Joost Hiltermann, der sich wie kaum ein anderer in Irakisch-Kurdistan auskennt, über die jüngsten Entwicklungen:

 If Barzani thought that the Trump administration had the Kurds’ back through some combination of sympathy, gratitude, and strategic need, he was sorely mistaken. The U.S. has used the KRG (and, in northern Syria, PKK-affiliated Kurds) as virtual security contractors, and continues to insist on a nominally unified Iraq as the primary doorstop against Iranian dominance over an economically weakened and internally riven Kurdish region. Their mutual relationship is based on a voluntary misunderstanding: Washington deliberately refrains from making explicit the “terms of contract” of U.S. engagement with the Kurds; in turn, the Kurds believe that these terms will eventually lead to U.S. support for statehood. Recent events have shown, once again, that they are wrong.

Today the KRG is back to the lines drawn in 1991, when Saddam’s forces withdrew from the Kurdish region in the wake of the Kuwait war and Kurdish rising in the north. It’s a defeat on a par with the collapse of Mustafa Barzani’s forces in 1975. In both cases, the Barzanis blamed the U.S., and in both cases Iran played a major role. The sad reality is that Iraq’s Kurds remain landlocked, their status determined by the interests of their more powerful neighbors. Internally, they are more divided than they have been in two decades. The KDP shouts “treason” at the PUK for facilitating the federal forces’ entry into Kirkuk, but the PUK can parry by reminding Barzani of his decision to invite Saddam’s forces into the Kurdish region in 1996. And so another circle is completed.

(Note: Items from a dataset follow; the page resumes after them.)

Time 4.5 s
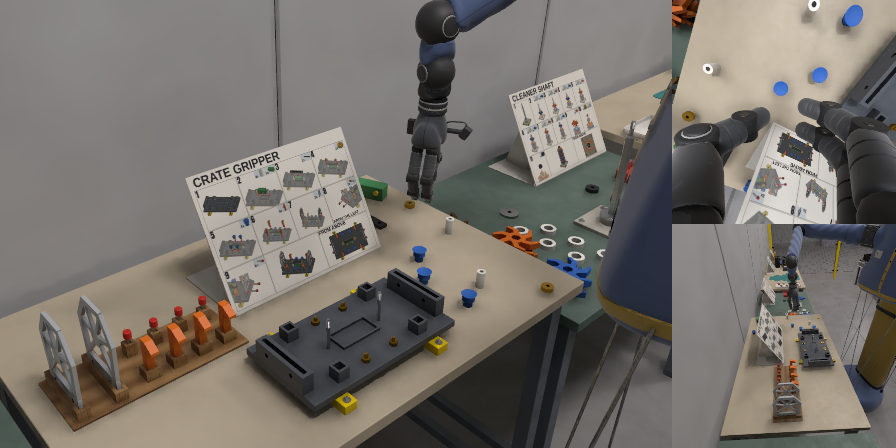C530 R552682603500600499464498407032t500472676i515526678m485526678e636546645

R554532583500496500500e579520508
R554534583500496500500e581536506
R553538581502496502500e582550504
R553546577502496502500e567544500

Whether the Barzani dynasty, or the KDP-PUK duopoly, will survive this disastrous setback to the Kurdish drive for statehood is next up. A young Kurd has two aspirations: that the two parties will disappear, to be replaced by more unified, more competent, more democratic, and less corrupt government, and that deepening antagonism between the U.S., Iran, and Turkey will give the Kurds new breathing space and an opportunity to start building again. One thing is certain: their hope for independence will never die.